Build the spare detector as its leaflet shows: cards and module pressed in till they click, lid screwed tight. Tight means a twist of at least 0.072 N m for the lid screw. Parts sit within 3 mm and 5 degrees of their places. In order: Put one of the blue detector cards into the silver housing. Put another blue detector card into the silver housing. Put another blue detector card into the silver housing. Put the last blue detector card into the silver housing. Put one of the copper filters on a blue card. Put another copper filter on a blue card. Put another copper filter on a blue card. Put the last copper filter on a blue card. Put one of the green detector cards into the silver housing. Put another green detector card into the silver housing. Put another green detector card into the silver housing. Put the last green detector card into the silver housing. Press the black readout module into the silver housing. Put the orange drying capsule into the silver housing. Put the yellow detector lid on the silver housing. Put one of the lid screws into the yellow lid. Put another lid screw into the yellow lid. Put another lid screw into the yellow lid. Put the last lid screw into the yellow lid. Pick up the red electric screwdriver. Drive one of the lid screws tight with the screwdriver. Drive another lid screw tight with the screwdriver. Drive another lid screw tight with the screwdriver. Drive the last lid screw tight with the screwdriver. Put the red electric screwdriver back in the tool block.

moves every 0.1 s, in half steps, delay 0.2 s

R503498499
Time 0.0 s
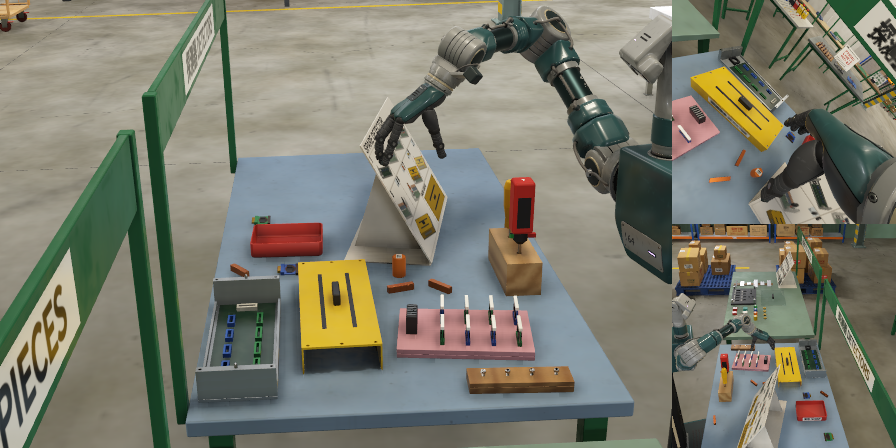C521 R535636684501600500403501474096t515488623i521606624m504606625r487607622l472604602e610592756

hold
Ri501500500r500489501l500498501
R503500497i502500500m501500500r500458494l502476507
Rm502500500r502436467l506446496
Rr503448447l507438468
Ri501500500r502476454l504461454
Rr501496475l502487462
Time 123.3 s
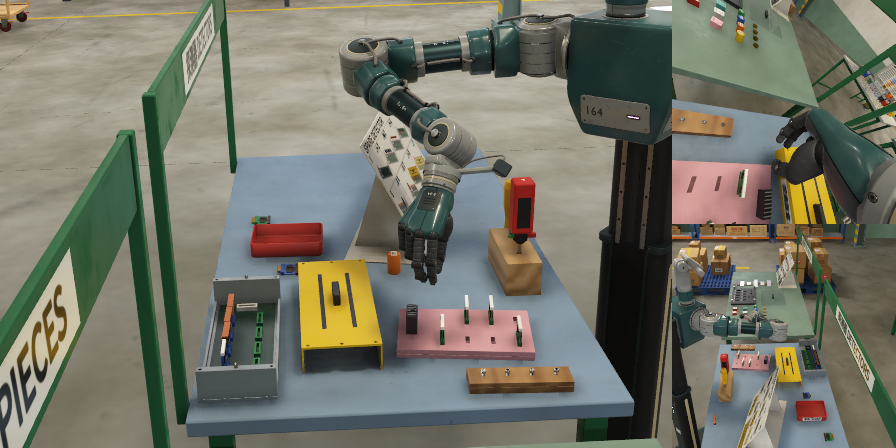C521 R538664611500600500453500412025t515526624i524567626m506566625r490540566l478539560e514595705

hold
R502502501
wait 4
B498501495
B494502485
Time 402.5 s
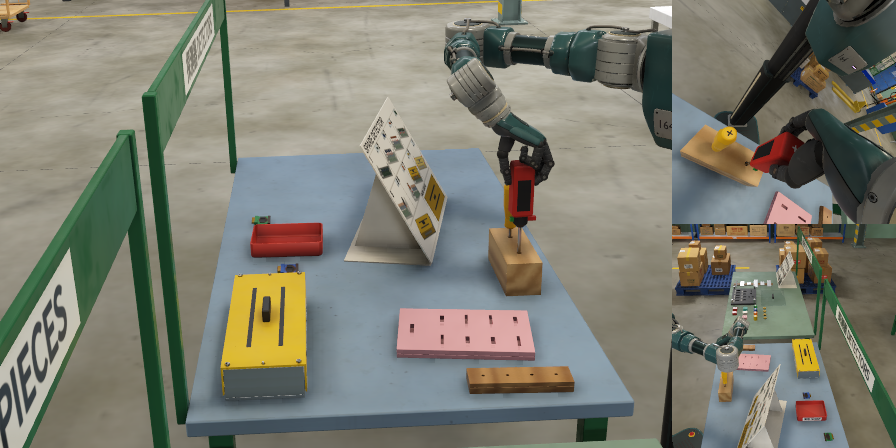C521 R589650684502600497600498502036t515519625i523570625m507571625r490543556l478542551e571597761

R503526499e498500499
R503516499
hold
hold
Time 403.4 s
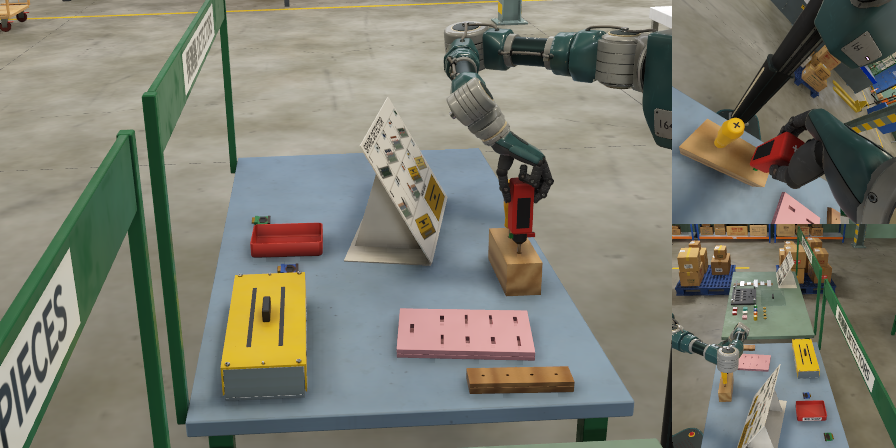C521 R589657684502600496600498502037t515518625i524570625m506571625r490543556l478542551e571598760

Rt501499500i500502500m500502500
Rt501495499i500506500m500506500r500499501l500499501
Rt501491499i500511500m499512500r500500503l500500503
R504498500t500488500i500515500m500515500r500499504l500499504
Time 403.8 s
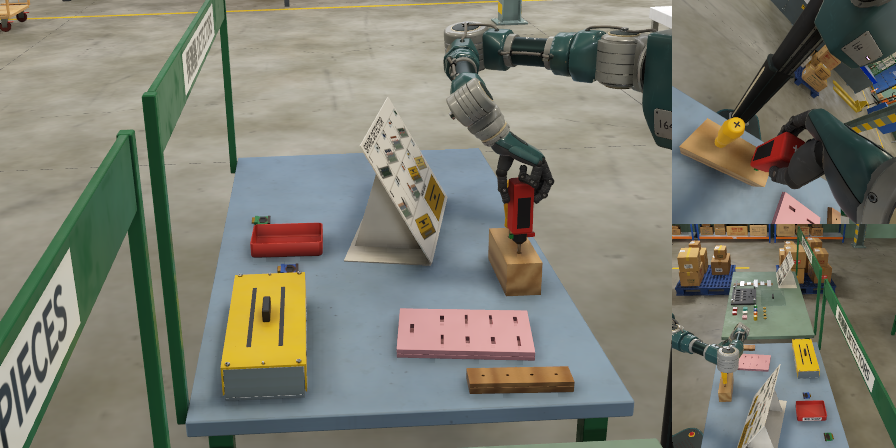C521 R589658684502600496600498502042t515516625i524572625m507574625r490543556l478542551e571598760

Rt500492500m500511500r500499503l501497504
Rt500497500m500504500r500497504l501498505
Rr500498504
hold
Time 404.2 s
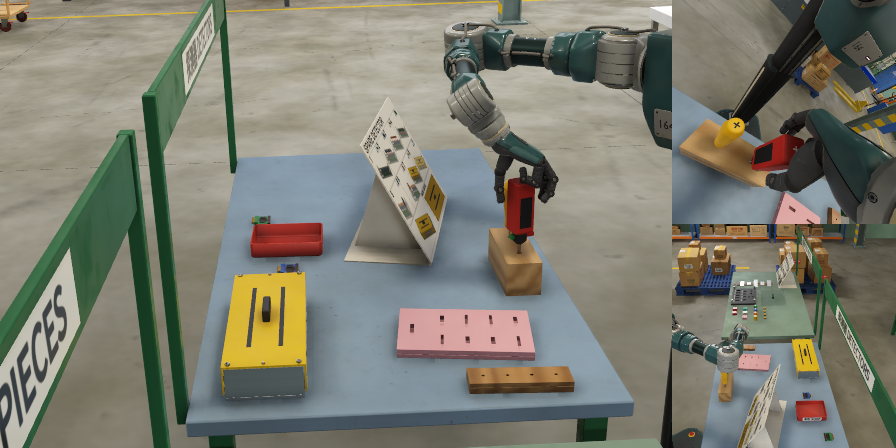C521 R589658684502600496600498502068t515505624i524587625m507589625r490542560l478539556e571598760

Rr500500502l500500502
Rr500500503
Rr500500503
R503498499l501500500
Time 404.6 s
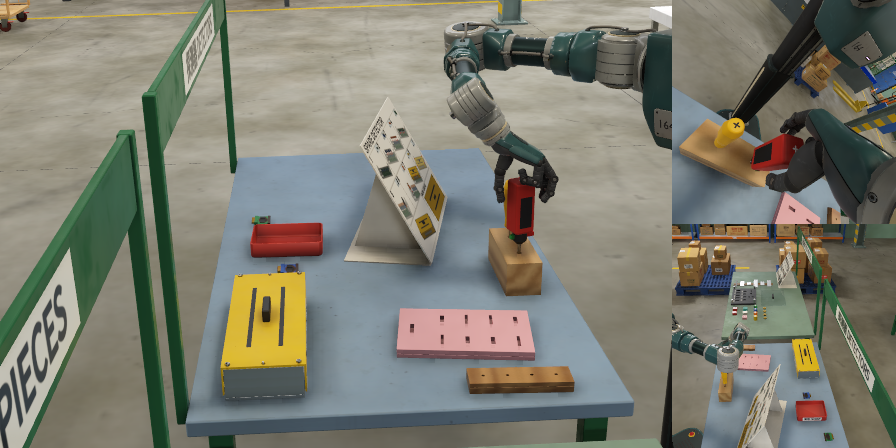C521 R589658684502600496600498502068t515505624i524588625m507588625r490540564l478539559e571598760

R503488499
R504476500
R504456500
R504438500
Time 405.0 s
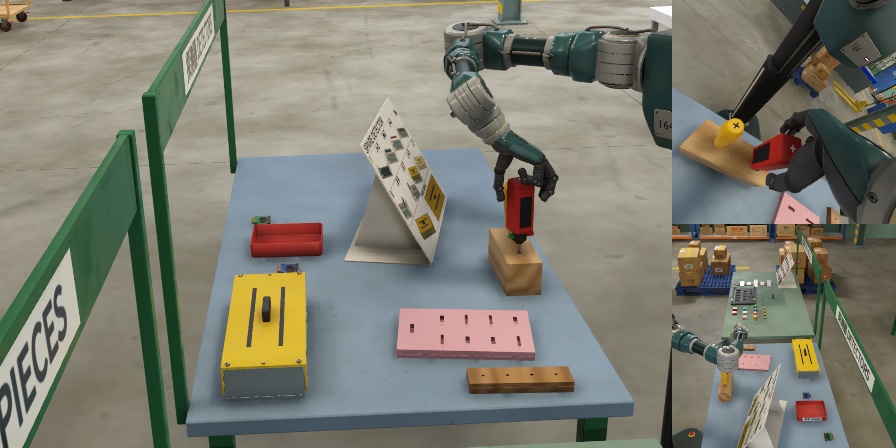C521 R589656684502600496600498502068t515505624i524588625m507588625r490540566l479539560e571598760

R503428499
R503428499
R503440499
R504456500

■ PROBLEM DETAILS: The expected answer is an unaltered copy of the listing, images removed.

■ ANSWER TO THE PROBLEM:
Build the spare detector as its leaflet shows: cards and module pressed in till they click, lid screwed tight. Tight means a twist of at least 0.072 N m for the lid screw. Parts sit within 3 mm and 5 degrees of their places. In order: Put one of the blue detector cards into the silver housing. Put another blue detector card into the silver housing. Put another blue detector card into the silver housing. Put the last blue detector card into the silver housing. Put one of the copper filters on a blue card. Put another copper filter on a blue card. Put another copper filter on a blue card. Put the last copper filter on a blue card. Put one of the green detector cards into the silver housing. Put another green detector card into the silver housing. Put another green detector card into the silver housing. Put the last green detector card into the silver housing. Press the black readout module into the silver housing. Put the orange drying capsule into the silver housing. Put the yellow detector lid on the silver housing. Put one of the lid screws into the yellow lid. Put another lid screw into the yellow lid. Put another lid screw into the yellow lid. Put the last lid screw into the yellow lid. Pick up the red electric screwdriver. Drive one of the lid screws tight with the screwdriver. Drive another lid screw tight with the screwdriver. Drive another lid screw tight with the screwdriver. Drive the last lid screw tight with the screwdriver. Put the red electric screwdriver back in the tool block.

moves every 0.1 s, in half steps, delay 0.2 s

R503498499
Time 0.0 s
C521 R535636684501600500403501474096t515488623i521606624m504606625r487607622l472604602e610592756

hold
Ri501500500r500489501l500498501
R503500497i502500500m501500500r500458494l502476507
Rm502500500r502436467l506446496
Rr503448447l507438468
Ri501500500r502476454l504461454
Rr501496475l502487462
Time 123.3 s
C521 R538664611500600500453500412025t515526624i524567626m506566625r490540566l478539560e514595705

hold
R502502501
wait 4
B498501495
B494502485
Time 402.5 s
C521 R589650684502600497600498502036t515519625i523570625m507571625r490543556l478542551e571597761

R503526499e498500499
R503516499
hold
hold
Time 403.4 s
C521 R589657684502600496600498502037t515518625i524570625m506571625r490543556l478542551e571598760

Rt501499500i500502500m500502500
Rt501495499i500506500m500506500r500499501l500499501
Rt501491499i500511500m499512500r500500503l500500503
R504498500t500488500i500515500m500515500r500499504l500499504
Time 403.8 s
C521 R589658684502600496600498502042t515516625i524572625m507574625r490543556l478542551e571598760

Rt500492500m500511500r500499503l501497504
Rt500497500m500504500r500497504l501498505
Rr500498504
hold
Time 404.2 s
C521 R589658684502600496600498502068t515505624i524587625m507589625r490542560l478539556e571598760

Rr500500502l500500502
Rr500500503
Rr500500503
R503498499l501500500
Time 404.6 s
C521 R589658684502600496600498502068t515505624i524588625m507588625r490540564l478539559e571598760

R503488499
R504476500
R504456500
R504438500
Time 405.0 s
C521 R589656684502600496600498502068t515505624i524588625m507588625r490540566l479539560e571598760

R503428499
R503428499
R503440499
R504456500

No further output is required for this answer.